Вот поймал это я ужа, а он такой смирный. Взял на шею себе и обмотал. А он чисто ручной — что вот заяц ваш. Понял, что ли, он нужду мою, только от меня не идет. И я его полюбил. Иду это я и встретил барина, что вот вас, Константин Алексеич… Он меня и спрашивает:

— Ты, — говорит, — человек, откуда идешь и куда?

А я ему отвечаю:

— Иду, — говорю, — куда глаза глядят, от женщины злющей спасаюсь… И вот змея меня возлюбила более той, от которой ушел.

Увидал это он у меня змею на шее и удивился. Сильно удивился. Сказал:

— Человек ты, — говорит, — странный. Послушай, вот и я сомневаюсь, любит ли меня женщина, которую я люблю. Как, скажи, это разгадать?

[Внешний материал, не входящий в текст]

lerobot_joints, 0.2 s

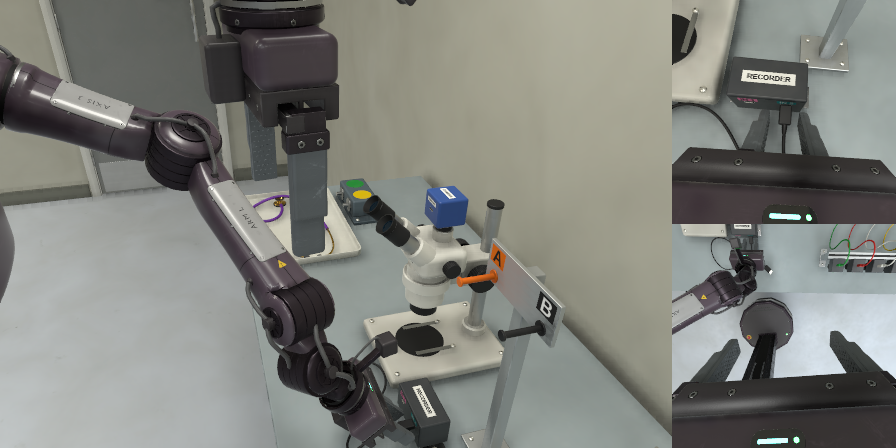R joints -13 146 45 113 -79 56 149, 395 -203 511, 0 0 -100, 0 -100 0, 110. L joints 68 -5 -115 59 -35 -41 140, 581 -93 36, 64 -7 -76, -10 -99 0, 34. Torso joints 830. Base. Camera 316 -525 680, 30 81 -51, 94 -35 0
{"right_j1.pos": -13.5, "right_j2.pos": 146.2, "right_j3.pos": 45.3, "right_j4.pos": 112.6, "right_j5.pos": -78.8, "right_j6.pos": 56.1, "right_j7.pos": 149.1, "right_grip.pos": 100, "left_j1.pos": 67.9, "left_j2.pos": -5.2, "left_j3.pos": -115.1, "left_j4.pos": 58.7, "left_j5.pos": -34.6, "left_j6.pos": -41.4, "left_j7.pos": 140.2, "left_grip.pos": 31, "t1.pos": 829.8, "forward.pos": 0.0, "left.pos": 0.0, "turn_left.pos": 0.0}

— Трудно, — отвечаю. — Можно грех на душу принять.

— Стой, — вдруг барин мне говорит. — Продай мне змею твою. Я ее себе на шею надену да попугаю ее. Может, она правду мне скажет.

Думаю, продам — деньги нужны. Только я его хотел с шеи снять, ужа-то, а он как зашипит. Я сам даже спугался. Глаза у него синим засветились, и шипит-шипит. Не идет, значит, к нему уж-змея.

— Знать, ты человек хороший, что тебя и змея любит, — барин сказал. — Послушай, вот что. Как влево пойдешь — тут дорога на Псков будет. Ступай туда… Город Псков двенадцать верст отсюда. Вот тебе деньги.

Вынул он бумажник и дает мне сто пятьдесят рублей, подумай-ка.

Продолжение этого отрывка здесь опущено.